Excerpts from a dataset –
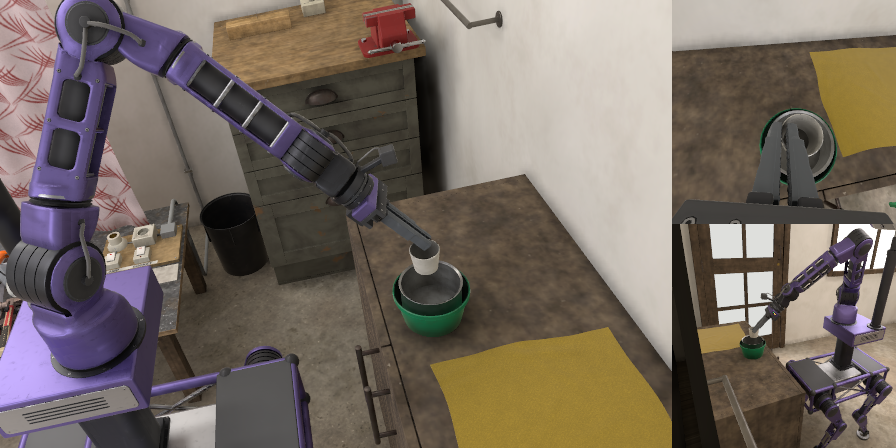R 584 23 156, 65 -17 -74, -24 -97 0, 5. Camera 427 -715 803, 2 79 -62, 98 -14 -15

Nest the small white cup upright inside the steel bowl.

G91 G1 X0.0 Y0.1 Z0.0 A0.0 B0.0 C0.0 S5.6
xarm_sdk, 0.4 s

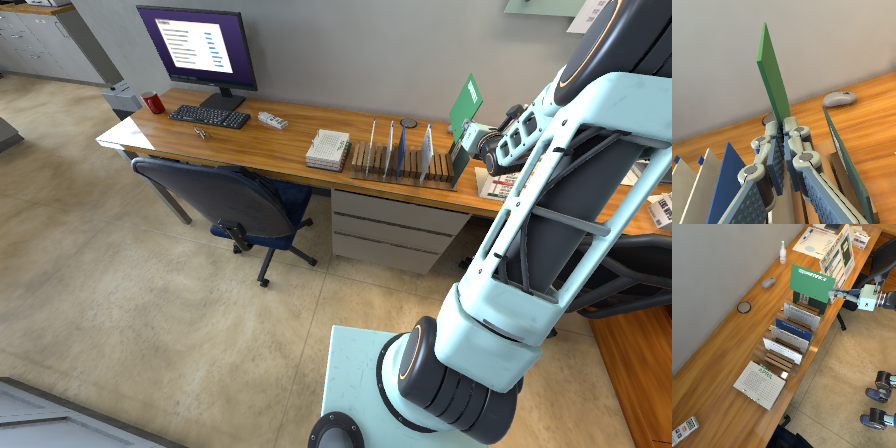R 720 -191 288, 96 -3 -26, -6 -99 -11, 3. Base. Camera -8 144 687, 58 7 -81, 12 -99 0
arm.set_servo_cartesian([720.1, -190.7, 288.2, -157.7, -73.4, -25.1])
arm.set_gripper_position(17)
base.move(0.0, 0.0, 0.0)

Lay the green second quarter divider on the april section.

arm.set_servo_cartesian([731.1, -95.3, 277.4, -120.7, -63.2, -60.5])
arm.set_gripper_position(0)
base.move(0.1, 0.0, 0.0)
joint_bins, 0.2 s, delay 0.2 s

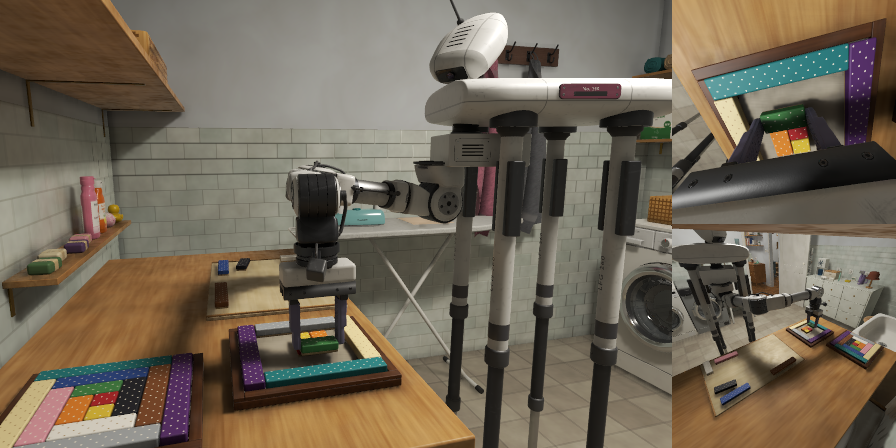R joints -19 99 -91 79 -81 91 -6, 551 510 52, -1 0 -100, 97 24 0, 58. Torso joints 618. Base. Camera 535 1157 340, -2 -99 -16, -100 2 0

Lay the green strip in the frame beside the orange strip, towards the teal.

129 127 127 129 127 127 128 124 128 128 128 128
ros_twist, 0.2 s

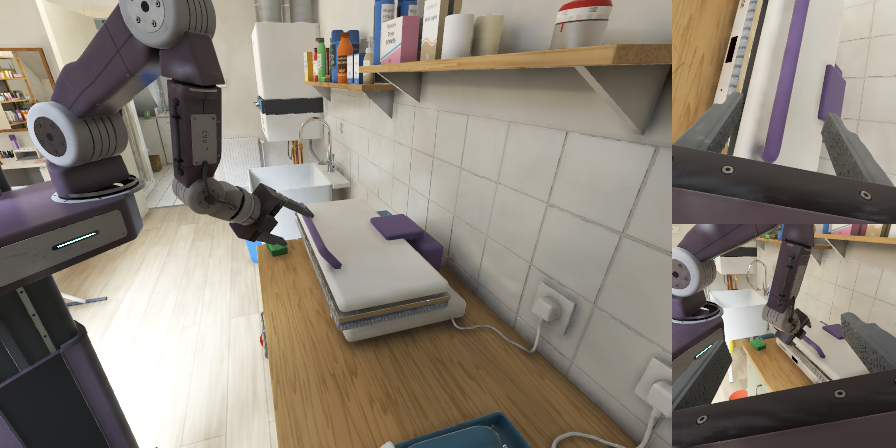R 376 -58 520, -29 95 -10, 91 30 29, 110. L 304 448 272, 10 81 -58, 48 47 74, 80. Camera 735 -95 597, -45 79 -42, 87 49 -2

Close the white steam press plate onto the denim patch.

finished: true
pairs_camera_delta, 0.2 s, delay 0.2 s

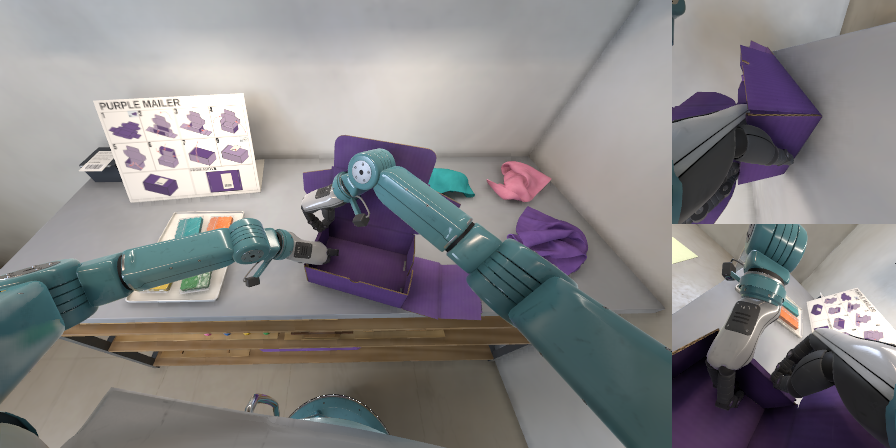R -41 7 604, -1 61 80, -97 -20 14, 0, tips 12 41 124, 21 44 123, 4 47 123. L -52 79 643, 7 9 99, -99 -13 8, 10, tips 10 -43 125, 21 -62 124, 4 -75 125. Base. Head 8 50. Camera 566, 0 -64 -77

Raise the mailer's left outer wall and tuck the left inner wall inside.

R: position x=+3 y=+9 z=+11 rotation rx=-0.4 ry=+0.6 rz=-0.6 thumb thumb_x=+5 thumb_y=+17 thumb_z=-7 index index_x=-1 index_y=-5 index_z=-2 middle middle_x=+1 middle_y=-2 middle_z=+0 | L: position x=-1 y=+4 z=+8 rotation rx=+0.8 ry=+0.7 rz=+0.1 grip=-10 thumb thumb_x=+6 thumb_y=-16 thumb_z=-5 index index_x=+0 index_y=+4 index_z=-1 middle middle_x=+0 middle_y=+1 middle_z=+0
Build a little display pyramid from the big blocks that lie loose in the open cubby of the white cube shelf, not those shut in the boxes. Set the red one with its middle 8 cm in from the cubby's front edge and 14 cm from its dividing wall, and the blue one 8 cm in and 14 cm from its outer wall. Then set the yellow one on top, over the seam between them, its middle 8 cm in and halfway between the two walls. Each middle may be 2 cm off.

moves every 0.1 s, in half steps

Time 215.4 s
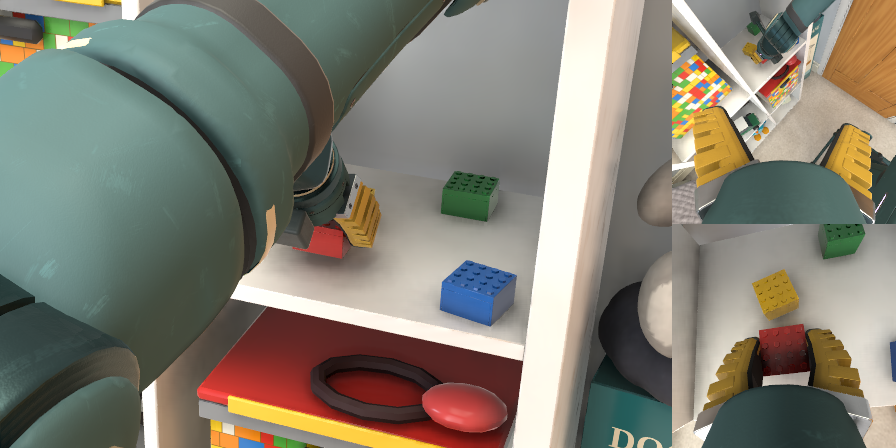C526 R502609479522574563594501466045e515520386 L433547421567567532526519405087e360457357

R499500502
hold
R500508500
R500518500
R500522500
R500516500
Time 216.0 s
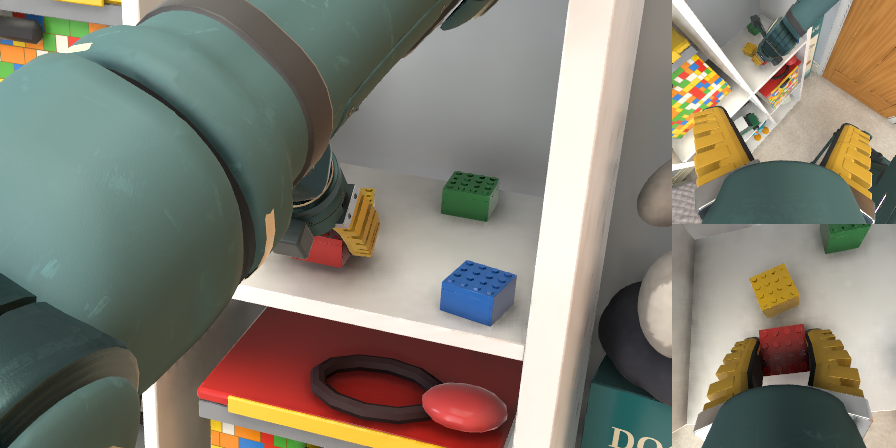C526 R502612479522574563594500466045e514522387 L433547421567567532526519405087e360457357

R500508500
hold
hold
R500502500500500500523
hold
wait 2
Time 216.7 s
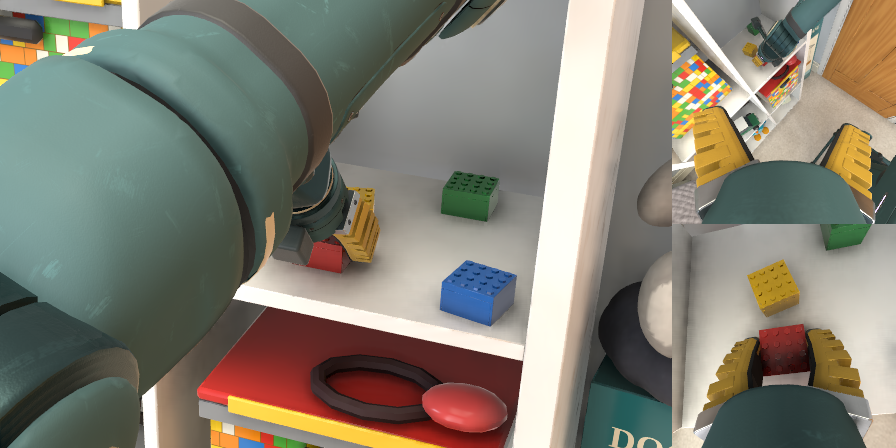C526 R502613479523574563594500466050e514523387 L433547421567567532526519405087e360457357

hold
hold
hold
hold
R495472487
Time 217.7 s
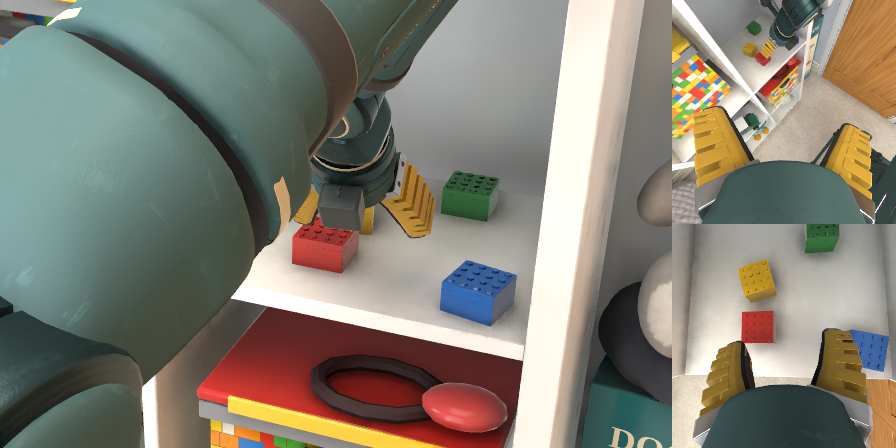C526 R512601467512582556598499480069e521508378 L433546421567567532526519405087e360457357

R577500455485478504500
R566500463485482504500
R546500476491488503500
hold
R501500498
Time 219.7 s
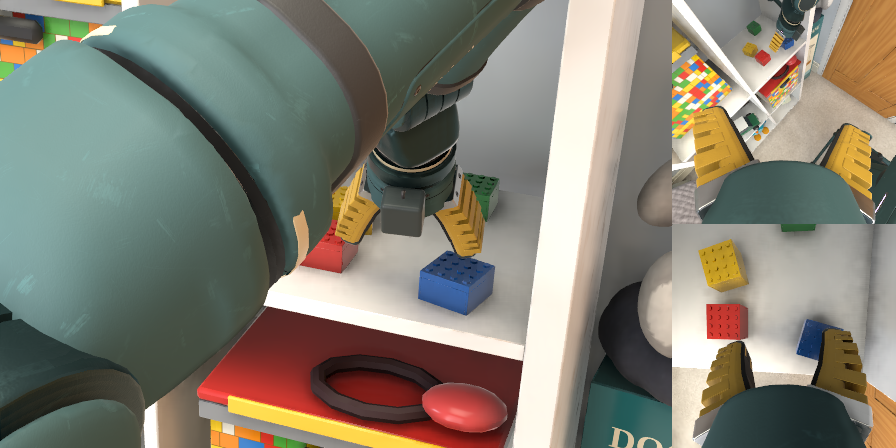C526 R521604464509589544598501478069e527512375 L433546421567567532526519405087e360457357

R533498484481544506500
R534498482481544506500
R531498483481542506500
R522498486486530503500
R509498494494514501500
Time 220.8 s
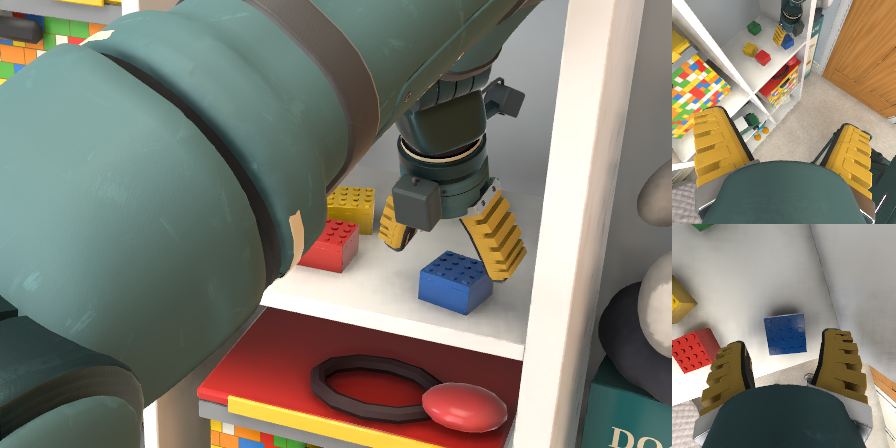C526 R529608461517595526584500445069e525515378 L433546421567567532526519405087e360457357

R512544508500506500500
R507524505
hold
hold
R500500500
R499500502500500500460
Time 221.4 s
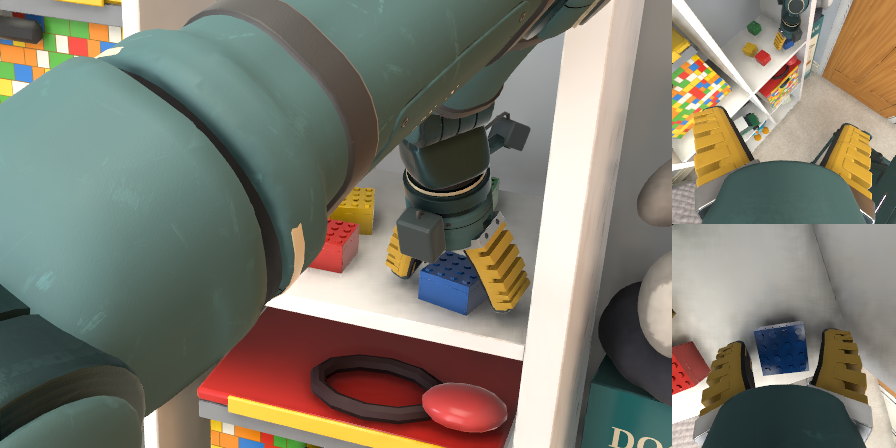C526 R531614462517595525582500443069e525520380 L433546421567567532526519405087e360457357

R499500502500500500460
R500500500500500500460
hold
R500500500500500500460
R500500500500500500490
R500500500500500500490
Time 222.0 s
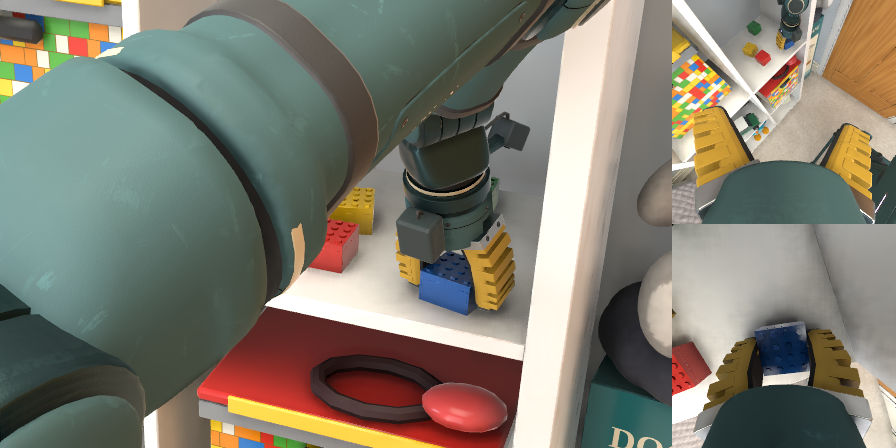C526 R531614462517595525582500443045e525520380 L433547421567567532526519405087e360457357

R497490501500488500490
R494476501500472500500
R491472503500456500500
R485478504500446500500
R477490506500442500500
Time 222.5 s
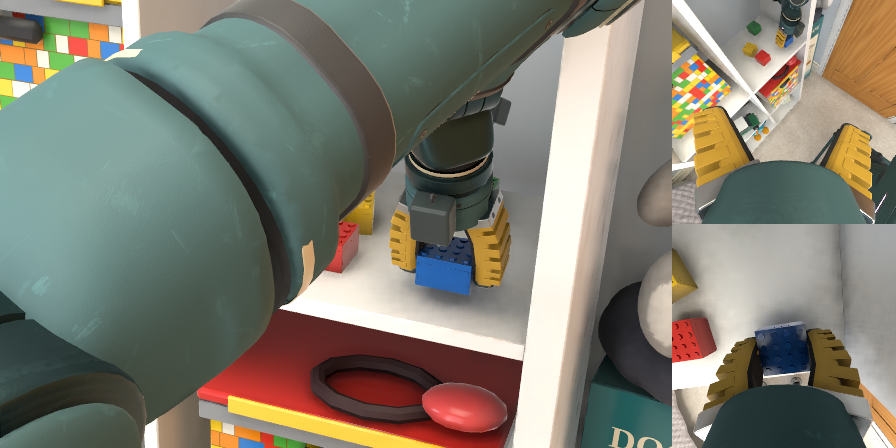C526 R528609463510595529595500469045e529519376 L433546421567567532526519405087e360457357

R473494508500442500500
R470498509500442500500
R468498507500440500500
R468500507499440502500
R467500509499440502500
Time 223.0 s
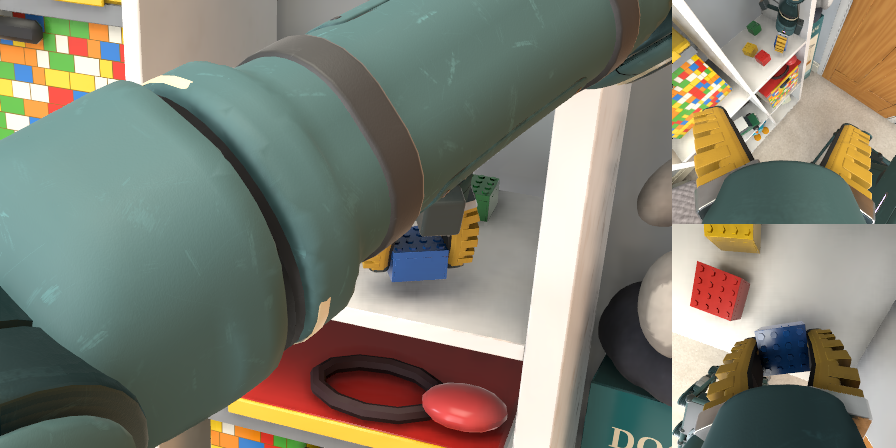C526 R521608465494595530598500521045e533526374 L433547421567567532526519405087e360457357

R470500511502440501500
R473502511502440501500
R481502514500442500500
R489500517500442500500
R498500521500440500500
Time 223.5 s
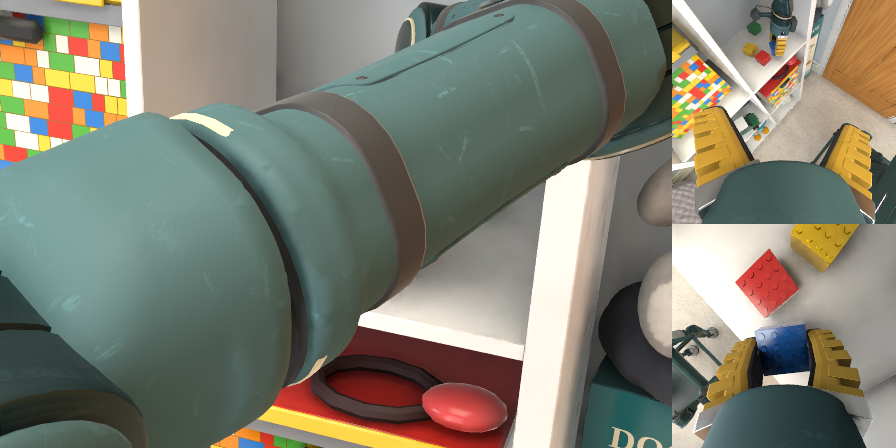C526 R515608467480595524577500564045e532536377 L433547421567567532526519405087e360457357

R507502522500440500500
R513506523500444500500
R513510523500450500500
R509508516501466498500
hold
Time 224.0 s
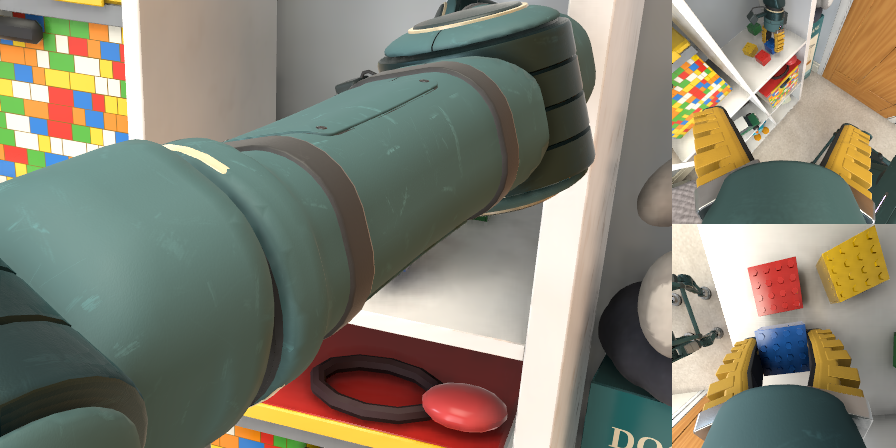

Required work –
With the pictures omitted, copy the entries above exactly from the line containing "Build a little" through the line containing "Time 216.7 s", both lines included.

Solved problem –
Build a little display pyramid from the big blocks that lie loose in the open cubby of the white cube shelf, not those shut in the boxes. Set the red one with its middle 8 cm in from the cubby's front edge and 14 cm from its dividing wall, and the blue one 8 cm in and 14 cm from its outer wall. Then set the yellow one on top, over the seam between them, its middle 8 cm in and halfway between the two walls. Each middle may be 2 cm off.

moves every 0.1 s, in half steps

Time 215.4 s
C526 R502609479522574563594501466045e515520386 L433547421567567532526519405087e360457357

R499500502
hold
R500508500
R500518500
R500522500
R500516500
Time 216.0 s
C526 R502612479522574563594500466045e514522387 L433547421567567532526519405087e360457357

R500508500
hold
hold
R500502500500500500523
hold
wait 2
Time 216.7 s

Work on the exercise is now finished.